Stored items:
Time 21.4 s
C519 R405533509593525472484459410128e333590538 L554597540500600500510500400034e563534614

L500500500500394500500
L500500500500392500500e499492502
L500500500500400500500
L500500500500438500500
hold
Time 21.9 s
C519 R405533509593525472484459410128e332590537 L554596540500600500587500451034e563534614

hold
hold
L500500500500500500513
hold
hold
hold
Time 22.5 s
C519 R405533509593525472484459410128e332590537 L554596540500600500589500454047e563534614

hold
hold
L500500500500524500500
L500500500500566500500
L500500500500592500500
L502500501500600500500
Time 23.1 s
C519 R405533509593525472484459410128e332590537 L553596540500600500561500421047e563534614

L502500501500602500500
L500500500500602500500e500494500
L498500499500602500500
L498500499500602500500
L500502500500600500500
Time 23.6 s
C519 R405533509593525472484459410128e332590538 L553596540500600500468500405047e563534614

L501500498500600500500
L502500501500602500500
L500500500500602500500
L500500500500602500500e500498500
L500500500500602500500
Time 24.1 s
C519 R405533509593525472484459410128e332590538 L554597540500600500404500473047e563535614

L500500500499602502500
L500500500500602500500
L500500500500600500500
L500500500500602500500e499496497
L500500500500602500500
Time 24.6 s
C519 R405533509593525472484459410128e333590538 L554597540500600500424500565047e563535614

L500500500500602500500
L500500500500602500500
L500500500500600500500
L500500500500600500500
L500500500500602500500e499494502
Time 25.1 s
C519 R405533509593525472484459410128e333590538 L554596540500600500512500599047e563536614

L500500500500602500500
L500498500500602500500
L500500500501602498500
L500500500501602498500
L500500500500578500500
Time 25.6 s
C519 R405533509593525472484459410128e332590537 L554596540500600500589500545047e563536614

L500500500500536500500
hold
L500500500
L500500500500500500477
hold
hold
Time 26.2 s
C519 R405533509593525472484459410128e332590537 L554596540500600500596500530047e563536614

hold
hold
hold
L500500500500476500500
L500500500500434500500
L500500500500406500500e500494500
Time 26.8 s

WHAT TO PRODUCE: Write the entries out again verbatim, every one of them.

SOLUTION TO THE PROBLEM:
Time 21.4 s
C519 R405533509593525472484459410128e333590538 L554597540500600500510500400034e563534614

L500500500500394500500
L500500500500392500500e499492502
L500500500500400500500
L500500500500438500500
hold
Time 21.9 s
C519 R405533509593525472484459410128e332590537 L554596540500600500587500451034e563534614

hold
hold
L500500500500500500513
hold
hold
hold
Time 22.5 s
C519 R405533509593525472484459410128e332590537 L554596540500600500589500454047e563534614

hold
hold
L500500500500524500500
L500500500500566500500
L500500500500592500500
L502500501500600500500
Time 23.1 s
C519 R405533509593525472484459410128e332590537 L553596540500600500561500421047e563534614

L502500501500602500500
L500500500500602500500e500494500
L498500499500602500500
L498500499500602500500
L500502500500600500500
Time 23.6 s
C519 R405533509593525472484459410128e332590538 L553596540500600500468500405047e563534614

L501500498500600500500
L502500501500602500500
L500500500500602500500
L500500500500602500500e500498500
L500500500500602500500
Time 24.1 s
C519 R405533509593525472484459410128e332590538 L554597540500600500404500473047e563535614

L500500500499602502500
L500500500500602500500
L500500500500600500500
L500500500500602500500e499496497
L500500500500602500500
Time 24.6 s
C519 R405533509593525472484459410128e333590538 L554597540500600500424500565047e563535614

L500500500500602500500
L500500500500602500500
L500500500500600500500
L500500500500600500500
L500500500500602500500e499494502
Time 25.1 s
C519 R405533509593525472484459410128e333590538 L554596540500600500512500599047e563536614

L500500500500602500500
L500498500500602500500
L500500500501602498500
L500500500501602498500
L500500500500578500500
Time 25.6 s
C519 R405533509593525472484459410128e332590537 L554596540500600500589500545047e563536614

L500500500500536500500
hold
L500500500
L500500500500500500477
hold
hold
Time 26.2 s
C519 R405533509593525472484459410128e332590537 L554596540500600500596500530047e563536614

hold
hold
hold
L500500500500476500500
L500500500500434500500
L500500500500406500500e500494500
Time 26.8 s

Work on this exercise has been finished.